Portfolio restructuring is not simple and turnover can often be well over 100%, so choosing a good transition partner is critical, argues Lachlan French, head of BlackRock’s transition management team, EMEA. “The key criteria should be clear alignment of interests with the client, a demonstrable ability to reduce costs and the infrastructure and expertise to manage risk.”

Graham Dixon, director at fund manager analysis firm Inalytics, meanwhile, suggests organisations should carry out at least the same level of due diligence on their transition manager as they apply to their asset managers, including a full understanding of their performance track record.

The cost of switching managers is also something to consider when making any decision, although overhauling an underperforming strategy is likely to recoup these several times over. “The main costs are in broker commissions and dealing spreads, both of which will vary with the asset class, (real estate, for example, is very expensive to buy and sell), and potentially the cost of using a transition manager,” says Morley. “They should be a factor in the decision, without driving the decision to change or not change.”

“Restructuring costs arise from explicit costs, such as taxes and commissions, and implicit costs such as bid-offer spreads, market impact and opportunity costs,” adds French. “The latter tend to be the major contributor, often in excess of 80%. It’s important to manage these properly so that the expected excess return or risk management gain exceeds the cost.”

The transactions themselves can also have an impact on the wider market, adds Frank, affecting the price during the course of the process, while external forces can also create fluctuations. “Your transition manager might have done a fantastic job but events beyond their control can cause the costs to be greater than anticipated,” he warns. “But it’s not one-way traffic; we’ve seen transitions happen where the client has been a net beneficiary because the transition manager got lucky.”

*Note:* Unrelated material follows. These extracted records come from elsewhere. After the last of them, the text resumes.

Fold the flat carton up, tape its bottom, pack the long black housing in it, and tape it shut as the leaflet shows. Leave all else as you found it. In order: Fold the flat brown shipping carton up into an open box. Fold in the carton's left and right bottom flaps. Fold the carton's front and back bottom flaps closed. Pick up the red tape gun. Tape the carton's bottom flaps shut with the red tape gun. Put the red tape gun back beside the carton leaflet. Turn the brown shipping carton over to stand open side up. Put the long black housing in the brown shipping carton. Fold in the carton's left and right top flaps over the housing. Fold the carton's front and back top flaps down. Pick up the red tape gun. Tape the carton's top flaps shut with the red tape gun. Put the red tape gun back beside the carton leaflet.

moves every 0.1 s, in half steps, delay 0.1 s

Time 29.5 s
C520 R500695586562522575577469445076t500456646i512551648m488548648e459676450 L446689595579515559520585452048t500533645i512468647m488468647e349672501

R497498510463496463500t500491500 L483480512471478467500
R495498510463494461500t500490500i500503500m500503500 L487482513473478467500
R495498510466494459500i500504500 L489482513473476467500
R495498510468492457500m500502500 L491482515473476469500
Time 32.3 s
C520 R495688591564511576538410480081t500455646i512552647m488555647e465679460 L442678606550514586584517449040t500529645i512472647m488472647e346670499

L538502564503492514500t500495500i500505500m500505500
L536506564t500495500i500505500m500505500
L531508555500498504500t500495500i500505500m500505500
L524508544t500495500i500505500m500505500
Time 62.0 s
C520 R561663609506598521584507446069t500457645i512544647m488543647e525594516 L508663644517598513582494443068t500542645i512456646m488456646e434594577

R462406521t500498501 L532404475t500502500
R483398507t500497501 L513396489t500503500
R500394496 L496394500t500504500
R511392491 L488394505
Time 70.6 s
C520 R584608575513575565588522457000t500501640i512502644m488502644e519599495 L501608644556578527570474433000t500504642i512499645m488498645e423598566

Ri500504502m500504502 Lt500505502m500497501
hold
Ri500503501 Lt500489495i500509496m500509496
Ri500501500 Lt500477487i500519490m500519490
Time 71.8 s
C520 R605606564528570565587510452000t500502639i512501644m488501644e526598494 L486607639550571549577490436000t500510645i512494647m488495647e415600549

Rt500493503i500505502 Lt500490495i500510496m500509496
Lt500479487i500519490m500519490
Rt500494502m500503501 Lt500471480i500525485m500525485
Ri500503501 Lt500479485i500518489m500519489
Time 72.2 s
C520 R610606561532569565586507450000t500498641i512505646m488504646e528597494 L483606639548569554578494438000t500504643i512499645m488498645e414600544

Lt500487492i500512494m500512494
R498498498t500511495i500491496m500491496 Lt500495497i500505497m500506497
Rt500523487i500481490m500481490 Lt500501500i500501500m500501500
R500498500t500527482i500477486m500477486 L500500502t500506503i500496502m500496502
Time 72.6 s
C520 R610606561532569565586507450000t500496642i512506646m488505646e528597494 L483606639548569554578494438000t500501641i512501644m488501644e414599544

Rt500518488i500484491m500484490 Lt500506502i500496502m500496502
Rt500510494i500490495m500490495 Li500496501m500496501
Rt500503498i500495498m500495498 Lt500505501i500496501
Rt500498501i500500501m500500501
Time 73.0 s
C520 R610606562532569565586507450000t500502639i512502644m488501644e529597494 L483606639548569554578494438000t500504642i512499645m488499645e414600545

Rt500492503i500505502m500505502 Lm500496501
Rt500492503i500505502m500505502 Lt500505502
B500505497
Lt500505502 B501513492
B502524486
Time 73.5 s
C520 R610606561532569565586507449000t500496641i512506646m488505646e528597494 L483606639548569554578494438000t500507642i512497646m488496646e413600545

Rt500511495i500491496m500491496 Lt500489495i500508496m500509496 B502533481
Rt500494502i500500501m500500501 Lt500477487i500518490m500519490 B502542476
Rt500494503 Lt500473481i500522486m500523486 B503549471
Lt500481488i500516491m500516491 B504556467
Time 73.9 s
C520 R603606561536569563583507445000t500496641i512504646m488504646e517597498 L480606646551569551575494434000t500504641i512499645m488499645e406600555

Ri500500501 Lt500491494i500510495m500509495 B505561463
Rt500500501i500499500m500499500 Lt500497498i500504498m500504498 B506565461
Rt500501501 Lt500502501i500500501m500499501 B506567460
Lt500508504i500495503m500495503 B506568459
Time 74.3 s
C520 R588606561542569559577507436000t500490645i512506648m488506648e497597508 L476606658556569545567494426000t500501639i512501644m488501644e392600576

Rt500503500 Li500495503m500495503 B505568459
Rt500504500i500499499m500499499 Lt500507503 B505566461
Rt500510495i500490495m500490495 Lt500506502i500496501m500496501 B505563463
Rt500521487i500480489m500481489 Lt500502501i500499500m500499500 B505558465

The turbulence seen during the economic downturn led to a greater focus on risk management, says Gardner, with huge fluctuations over short timeframes meaning portfolio valuations rapidly became out of date. “Many positions were valued with prices that were not necessarily where the market was trading, so
to transact in these securities the client would not only endure a frictional cost of execution but a realisation of stale valuation as well,” he says. “The result of this was that we quite often found ourselves working with clients over extended periods either postponing or segmenting events into standard and distressed tranches.”

To conclude, it is worth highlighting that those hoping that changing investment managers will be a panacea for all that has disappointed with their current pensions strategy might be best off staying put. “If you’re moving from one manager to another where your expectation of performance and risk management are not that different, then you have to question why,” warns Frank.

“There’s always the temptation, particularly after a period of time to look at absolute performance, and to kick the messenger. Sometimes you just have to take a step backwards and say that making a change isn't sensible. The tough bit is distinguishing between that and inertia.”